The Hour of the Star is a book that climbed onto this year’s TBR by the Read Harder Challenge. One of this year’s tasks is to read a work of literary fiction by a BIPOC, LGBTQIA+, and/or disabled author. So, I went to books already on my radar to see if any fit the bill and sure enough Clarice Lispector’s final book did just that (Lispector was severely injured in a fire in her 40s and nearly lost her hand). It also was a book that I had intended to read for Read Harder way back in 2015 for that year’s translated book task (originally published in Portuguese) so it fit another goal of mine to pull some books from the depths of my TBR forward.

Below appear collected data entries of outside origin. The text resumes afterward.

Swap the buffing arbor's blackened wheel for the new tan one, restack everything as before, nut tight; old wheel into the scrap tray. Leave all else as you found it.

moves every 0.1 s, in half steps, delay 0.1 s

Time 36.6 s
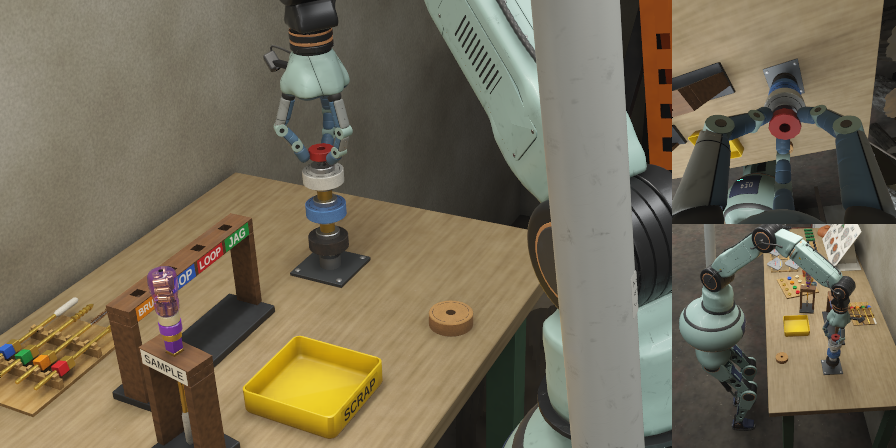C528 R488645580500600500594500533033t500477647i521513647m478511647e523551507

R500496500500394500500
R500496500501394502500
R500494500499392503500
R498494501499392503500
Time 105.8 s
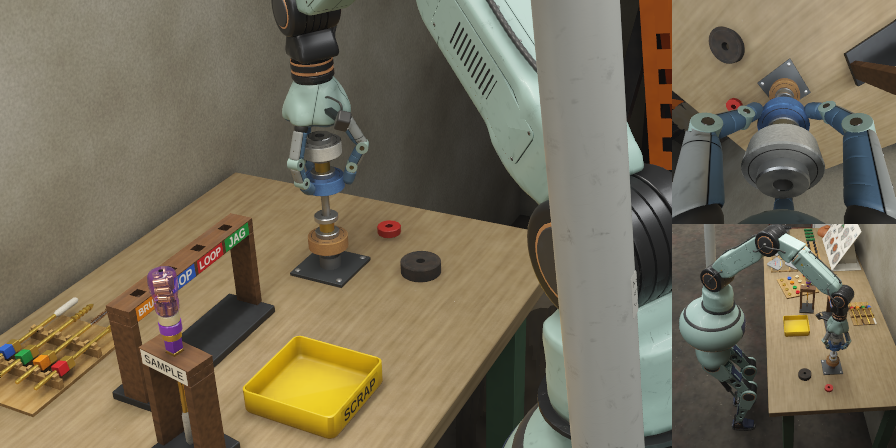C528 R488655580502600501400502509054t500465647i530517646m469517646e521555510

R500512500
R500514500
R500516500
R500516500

While The Hour of the Star had been languishing on lists for a decade, I don’t know that I knew what to expect. I’m glad I read the foreword by Colm Tóibín to help level-set, as well as the endnotes by translator Benjamin Moser. I don’t read a ton of literary fiction anymore so getting into the right headspace was important. Well, at least trying to get into the right headspace.
I don’t know that I got this book (thus my three-star rating). I know what its after – Lispector pits her narrator, Rodrigo, a well-to-do Rio de Janeiro resident against Macabéa her protagonist who is a poor typist from the slums who is barely surviving. He is vapid, and empty; she enjoys small pleasures and is seemingly impervious to how terribly she should view her own life. Lispector wants us to think about how we define ourselves, what happiness is, and which type of poverty is truly the worst. With Rodrigo’s present tense narration, and Macabéa’s history presented in past tense Lispector is clearly defining a divide between them and how we should approach them. This novella length work (less than 130 pages including both foreword and endnotes) is full, each sentence constructed in ways that are unexpected (something Moser notes as working hard to keep in the translation to honor the original). The writing is unequivocally good – but I’m left feeling sluggish and middle grounded by it. Perhaps Lispector isn’t for me, but I’m glad to have dipped my toes in.
Bingo Square: TBR. This book has been hanging out on my to be read list for a decade.